A larger bandwidth in the frequency domain seems to correspond to a smaller time interval for time-averaging in the time domain. Therefore, there is a trade-off between good time resolution and high SNR. The signal buried in noise can vary over time, therefore it is important to set the right bandwidth. Most modern lock-in amplifiers work digitally by applying a low-pass filter, right? But couldn't they also perform the mathematical operation in the time domain (multiplying the sin and cos / complex numbers) ?

My question is if somebody can explain this relationship between the time and frequency domain more exactly. I couldn't really find any information about that. In the white paper it is also not explictly explained. And what exactly does the lock-in amplifier do when it applies a digital low-pass filter?
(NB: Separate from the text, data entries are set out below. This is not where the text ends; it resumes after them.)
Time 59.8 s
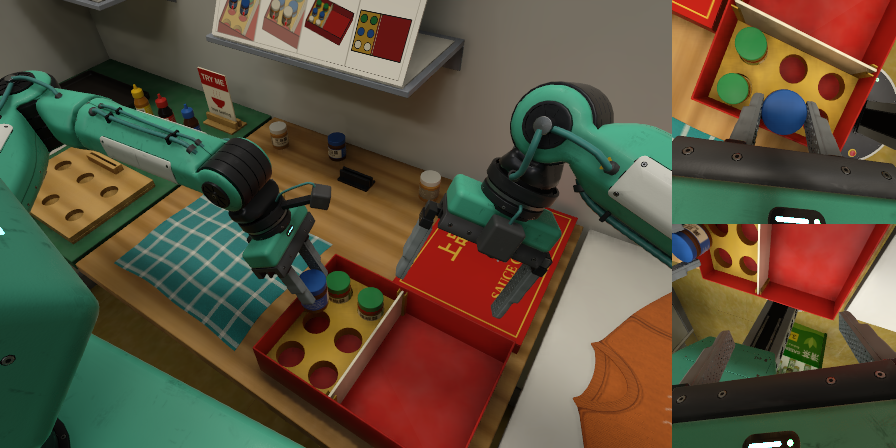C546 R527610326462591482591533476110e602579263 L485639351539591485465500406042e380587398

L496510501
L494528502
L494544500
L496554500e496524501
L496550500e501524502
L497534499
• Most (if not all) lock-in amplifier do the maths using sin and cos so I'm not sure how that affects your question. Jan 27, 2021 at 15:51
• Essentially, low pass filtering IS time domain averaging. You use averaging to reduce short-term fluctuations to see long term trends. That is precisely the same as reducing high frequency content. The simple un-weighted average, (sum of N samples / N) is a rectangular impulse response, and will have a sin(x)/x frequency response (aka sinc filter).
– user16324
Jan 27, 2021 at 16:33
• I followed the link you provided, scrolled down to the white paper on the principles of operation, and figure 5 therein seems to address your question. The white paper is quite good: I downloaded it for careful reading later.
– Ed V
Jan 27, 2021 at 18:03